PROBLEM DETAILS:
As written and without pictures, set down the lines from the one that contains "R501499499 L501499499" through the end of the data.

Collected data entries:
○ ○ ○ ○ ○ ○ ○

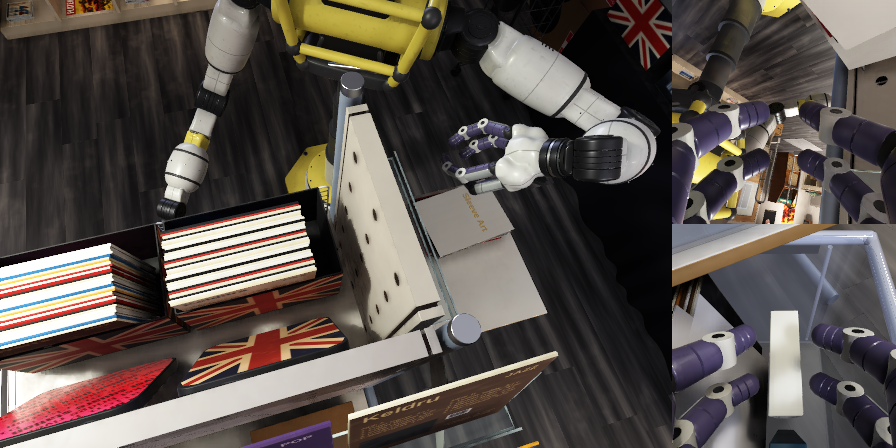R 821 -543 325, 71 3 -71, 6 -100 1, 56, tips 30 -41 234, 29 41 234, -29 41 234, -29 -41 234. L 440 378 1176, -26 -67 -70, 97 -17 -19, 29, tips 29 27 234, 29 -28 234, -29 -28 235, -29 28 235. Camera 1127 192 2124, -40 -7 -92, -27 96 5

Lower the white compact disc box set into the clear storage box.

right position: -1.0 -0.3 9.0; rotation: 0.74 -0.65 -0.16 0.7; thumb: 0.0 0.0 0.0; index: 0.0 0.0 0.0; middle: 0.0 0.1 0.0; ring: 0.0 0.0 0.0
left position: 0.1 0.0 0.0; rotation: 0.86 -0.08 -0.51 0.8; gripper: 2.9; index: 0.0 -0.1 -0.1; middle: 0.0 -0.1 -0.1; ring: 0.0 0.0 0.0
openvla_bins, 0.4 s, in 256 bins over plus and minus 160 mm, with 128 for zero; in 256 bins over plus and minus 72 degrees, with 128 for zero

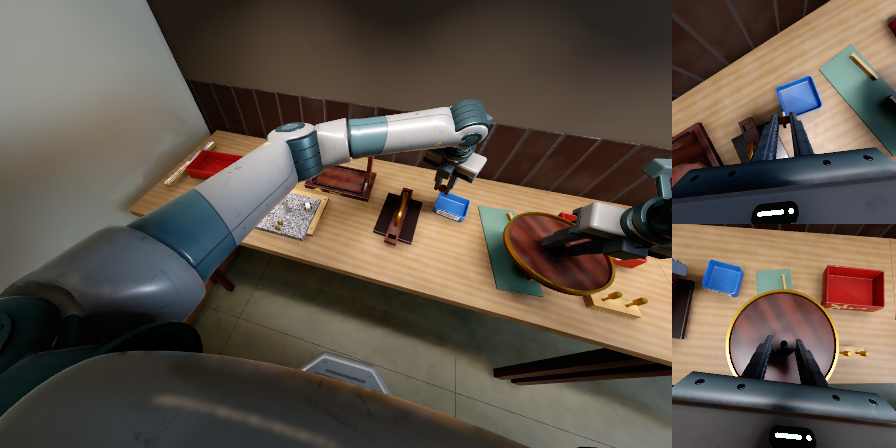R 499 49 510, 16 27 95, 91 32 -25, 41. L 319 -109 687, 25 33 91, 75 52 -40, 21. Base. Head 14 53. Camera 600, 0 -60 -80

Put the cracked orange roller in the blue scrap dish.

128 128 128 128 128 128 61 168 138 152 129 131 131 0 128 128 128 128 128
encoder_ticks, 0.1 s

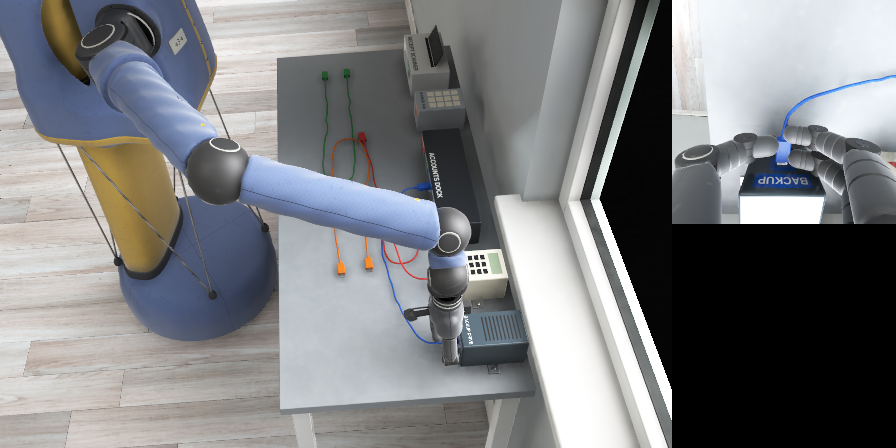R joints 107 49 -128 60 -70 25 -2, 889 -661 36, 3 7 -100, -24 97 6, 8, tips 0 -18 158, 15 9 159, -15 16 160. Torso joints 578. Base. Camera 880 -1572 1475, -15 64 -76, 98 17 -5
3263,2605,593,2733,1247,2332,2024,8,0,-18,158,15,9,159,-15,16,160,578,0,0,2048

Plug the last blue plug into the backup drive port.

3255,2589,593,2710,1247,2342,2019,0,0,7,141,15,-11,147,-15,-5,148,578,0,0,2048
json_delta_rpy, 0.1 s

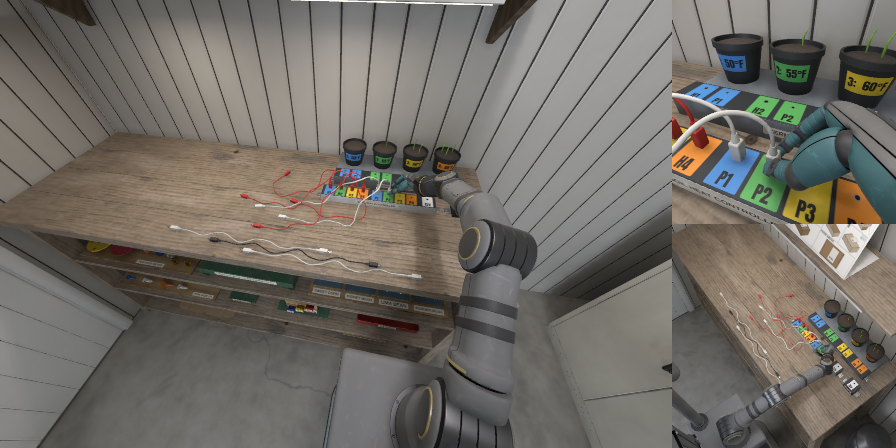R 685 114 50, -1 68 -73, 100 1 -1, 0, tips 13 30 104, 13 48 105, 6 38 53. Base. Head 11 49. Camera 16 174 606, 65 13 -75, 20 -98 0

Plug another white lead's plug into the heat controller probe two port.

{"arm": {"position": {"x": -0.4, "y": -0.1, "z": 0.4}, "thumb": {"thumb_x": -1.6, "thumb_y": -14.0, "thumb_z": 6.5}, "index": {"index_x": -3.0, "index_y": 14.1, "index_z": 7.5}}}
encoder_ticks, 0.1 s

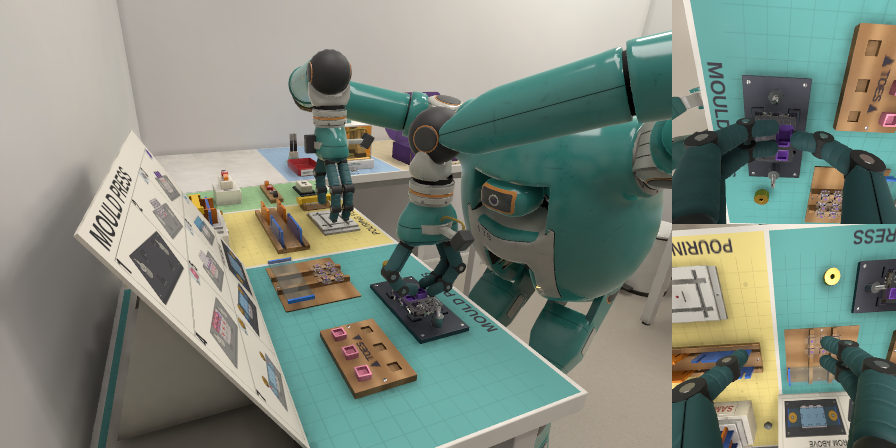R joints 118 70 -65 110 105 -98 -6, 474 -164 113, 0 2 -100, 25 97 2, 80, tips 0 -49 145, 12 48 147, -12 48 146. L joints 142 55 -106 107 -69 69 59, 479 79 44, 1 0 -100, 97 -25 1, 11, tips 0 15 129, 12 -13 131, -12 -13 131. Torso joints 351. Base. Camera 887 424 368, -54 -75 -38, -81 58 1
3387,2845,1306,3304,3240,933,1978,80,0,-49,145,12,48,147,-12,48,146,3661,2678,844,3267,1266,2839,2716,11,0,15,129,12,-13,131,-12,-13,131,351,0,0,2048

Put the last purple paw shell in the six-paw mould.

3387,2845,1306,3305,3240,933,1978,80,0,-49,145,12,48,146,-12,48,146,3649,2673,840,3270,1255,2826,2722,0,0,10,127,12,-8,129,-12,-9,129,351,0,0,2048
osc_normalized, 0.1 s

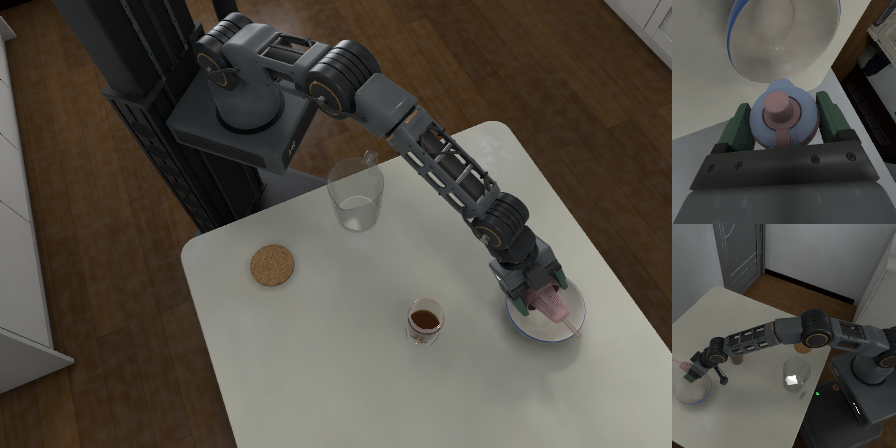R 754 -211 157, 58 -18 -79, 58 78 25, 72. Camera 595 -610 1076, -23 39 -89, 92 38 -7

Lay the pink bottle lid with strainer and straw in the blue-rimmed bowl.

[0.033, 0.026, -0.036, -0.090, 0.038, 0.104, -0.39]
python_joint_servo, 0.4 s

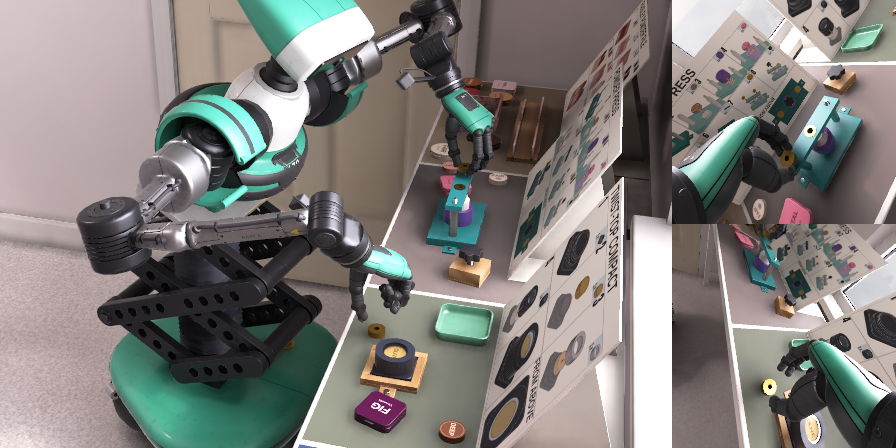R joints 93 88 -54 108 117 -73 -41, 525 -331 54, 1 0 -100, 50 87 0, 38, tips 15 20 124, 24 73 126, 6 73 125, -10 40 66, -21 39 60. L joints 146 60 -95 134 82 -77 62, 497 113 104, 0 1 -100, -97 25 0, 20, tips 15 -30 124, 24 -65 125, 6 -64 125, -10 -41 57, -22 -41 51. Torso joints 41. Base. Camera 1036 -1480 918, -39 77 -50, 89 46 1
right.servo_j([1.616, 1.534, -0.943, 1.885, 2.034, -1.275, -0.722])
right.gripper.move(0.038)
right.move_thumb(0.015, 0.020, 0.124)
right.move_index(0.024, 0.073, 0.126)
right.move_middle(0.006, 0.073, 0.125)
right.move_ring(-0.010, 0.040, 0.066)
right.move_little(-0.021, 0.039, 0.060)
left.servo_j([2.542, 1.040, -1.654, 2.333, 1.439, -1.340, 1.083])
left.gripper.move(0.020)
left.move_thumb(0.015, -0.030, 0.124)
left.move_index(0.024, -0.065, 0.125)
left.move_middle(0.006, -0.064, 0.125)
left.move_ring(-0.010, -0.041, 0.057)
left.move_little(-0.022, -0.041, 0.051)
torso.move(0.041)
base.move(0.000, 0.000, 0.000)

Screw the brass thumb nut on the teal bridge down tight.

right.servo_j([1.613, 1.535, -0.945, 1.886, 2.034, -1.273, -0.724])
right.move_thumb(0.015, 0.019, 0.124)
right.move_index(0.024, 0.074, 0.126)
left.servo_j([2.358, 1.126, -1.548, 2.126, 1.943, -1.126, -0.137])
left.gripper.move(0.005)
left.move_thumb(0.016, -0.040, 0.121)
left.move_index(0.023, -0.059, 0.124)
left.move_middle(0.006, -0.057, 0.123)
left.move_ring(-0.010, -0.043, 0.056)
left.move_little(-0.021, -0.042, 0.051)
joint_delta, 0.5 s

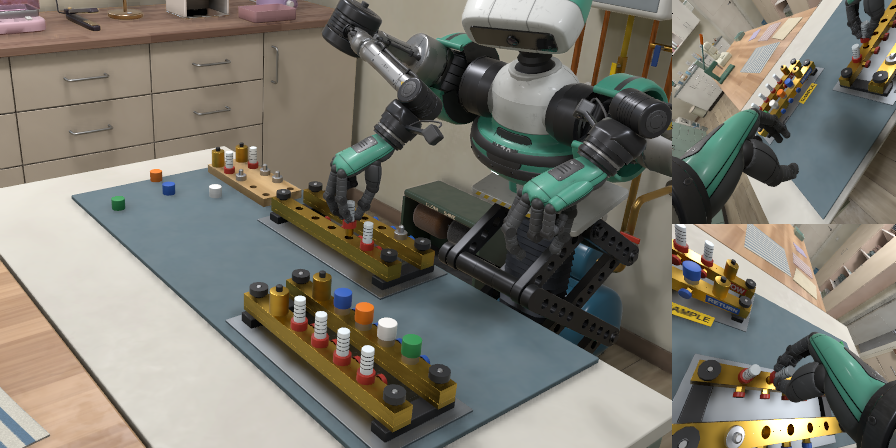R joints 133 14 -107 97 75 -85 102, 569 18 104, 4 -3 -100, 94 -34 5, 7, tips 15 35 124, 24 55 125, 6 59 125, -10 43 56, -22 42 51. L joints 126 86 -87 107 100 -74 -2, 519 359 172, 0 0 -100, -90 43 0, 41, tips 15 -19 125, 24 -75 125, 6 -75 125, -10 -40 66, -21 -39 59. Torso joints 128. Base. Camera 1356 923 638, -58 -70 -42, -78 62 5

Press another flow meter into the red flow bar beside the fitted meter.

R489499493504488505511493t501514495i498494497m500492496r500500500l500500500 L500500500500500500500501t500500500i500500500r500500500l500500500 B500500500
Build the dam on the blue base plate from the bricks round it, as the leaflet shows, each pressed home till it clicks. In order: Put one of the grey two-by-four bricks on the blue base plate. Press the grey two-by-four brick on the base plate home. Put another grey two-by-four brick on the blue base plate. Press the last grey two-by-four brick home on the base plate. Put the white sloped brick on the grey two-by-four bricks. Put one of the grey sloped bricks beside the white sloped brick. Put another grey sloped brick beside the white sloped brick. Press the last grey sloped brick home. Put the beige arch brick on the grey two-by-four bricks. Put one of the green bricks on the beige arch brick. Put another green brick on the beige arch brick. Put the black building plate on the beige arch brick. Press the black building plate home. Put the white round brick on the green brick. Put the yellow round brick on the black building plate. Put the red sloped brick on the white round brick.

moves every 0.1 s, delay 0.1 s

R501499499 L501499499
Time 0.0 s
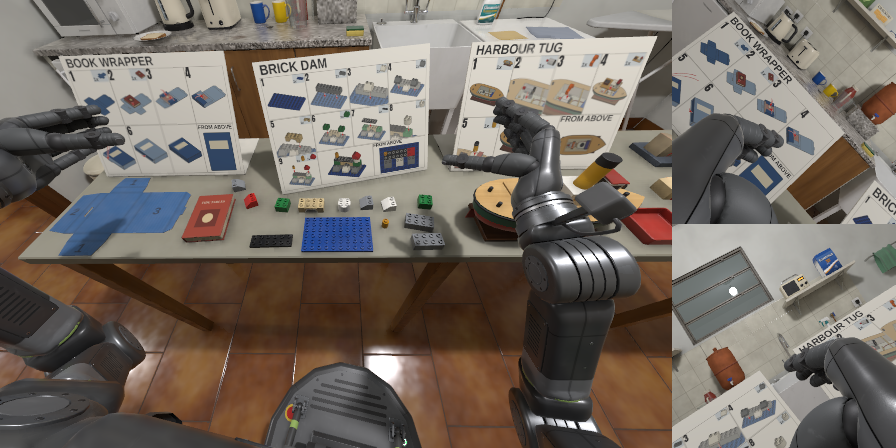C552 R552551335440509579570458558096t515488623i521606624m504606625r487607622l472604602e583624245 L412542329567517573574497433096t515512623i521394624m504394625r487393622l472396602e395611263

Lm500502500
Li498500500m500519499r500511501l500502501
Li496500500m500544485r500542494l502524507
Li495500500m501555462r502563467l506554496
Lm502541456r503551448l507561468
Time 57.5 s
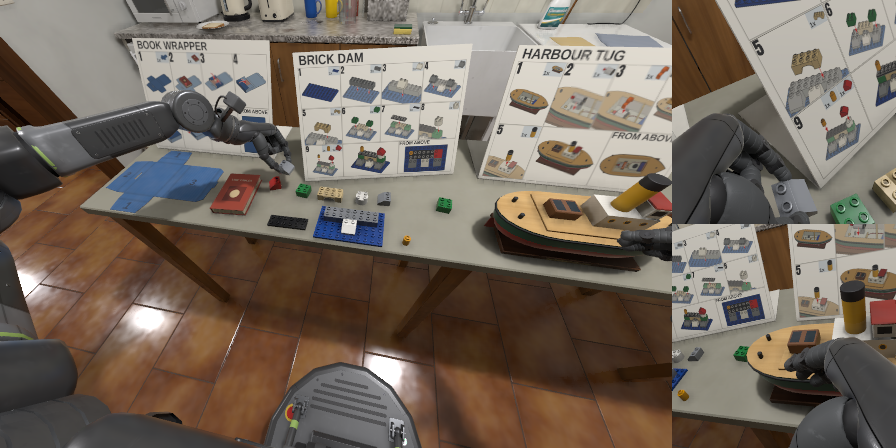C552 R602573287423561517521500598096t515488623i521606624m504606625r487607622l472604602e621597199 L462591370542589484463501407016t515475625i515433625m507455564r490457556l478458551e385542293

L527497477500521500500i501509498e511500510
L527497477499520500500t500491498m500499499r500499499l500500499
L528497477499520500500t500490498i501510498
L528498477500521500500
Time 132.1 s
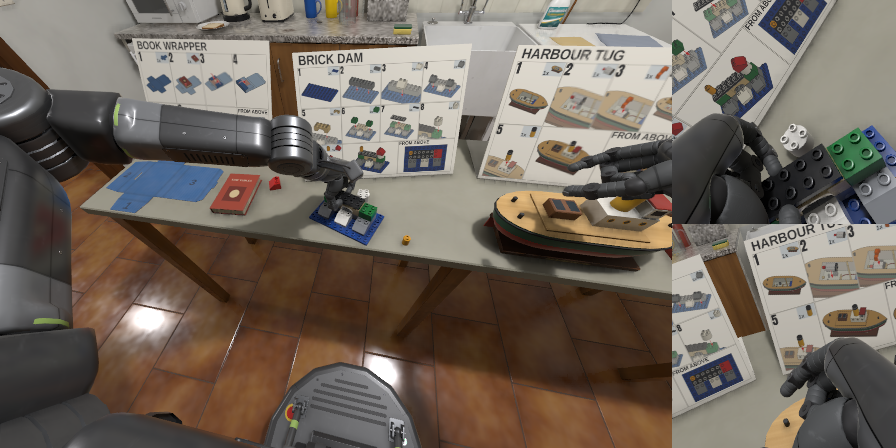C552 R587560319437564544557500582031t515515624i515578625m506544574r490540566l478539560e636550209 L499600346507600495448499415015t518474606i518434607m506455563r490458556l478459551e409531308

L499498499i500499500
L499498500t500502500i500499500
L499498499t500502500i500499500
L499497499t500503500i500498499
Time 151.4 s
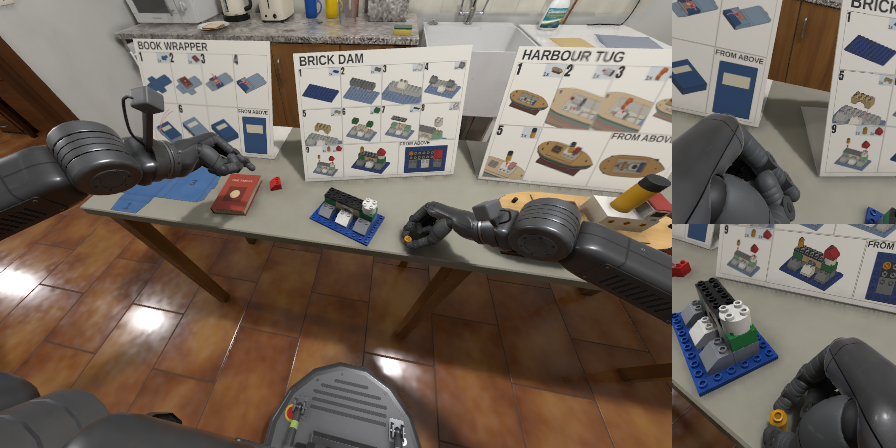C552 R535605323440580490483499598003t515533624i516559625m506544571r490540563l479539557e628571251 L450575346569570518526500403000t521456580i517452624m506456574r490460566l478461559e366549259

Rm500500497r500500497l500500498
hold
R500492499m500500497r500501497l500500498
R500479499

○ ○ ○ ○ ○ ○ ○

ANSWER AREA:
R501499499 L501499499
Time 0.0 s
C552 R552551335440509579570458558096t515488623i521606624m504606625r487607622l472604602e583624245 L412542329567517573574497433096t515512623i521394624m504394625r487393622l472396602e395611263

Lm500502500
Li498500500m500519499r500511501l500502501
Li496500500m500544485r500542494l502524507
Li495500500m501555462r502563467l506554496
Lm502541456r503551448l507561468
Time 57.5 s
C552 R602573287423561517521500598096t515488623i521606624m504606625r487607622l472604602e621597199 L462591370542589484463501407016t515475625i515433625m507455564r490457556l478458551e385542293

L527497477500521500500i501509498e511500510
L527497477499520500500t500491498m500499499r500499499l500500499
L528497477499520500500t500490498i501510498
L528498477500521500500
Time 132.1 s
C552 R587560319437564544557500582031t515515624i515578625m506544574r490540566l478539560e636550209 L499600346507600495448499415015t518474606i518434607m506455563r490458556l478459551e409531308

L499498499i500499500
L499498500t500502500i500499500
L499498499t500502500i500499500
L499497499t500503500i500498499
Time 151.4 s
C552 R535605323440580490483499598003t515533624i516559625m506544571r490540563l479539557e628571251 L450575346569570518526500403000t521456580i517452624m506456574r490460566l478461559e366549259

Rm500500497r500500497l500500498
hold
R500492499m500500497r500501497l500500498
R500479499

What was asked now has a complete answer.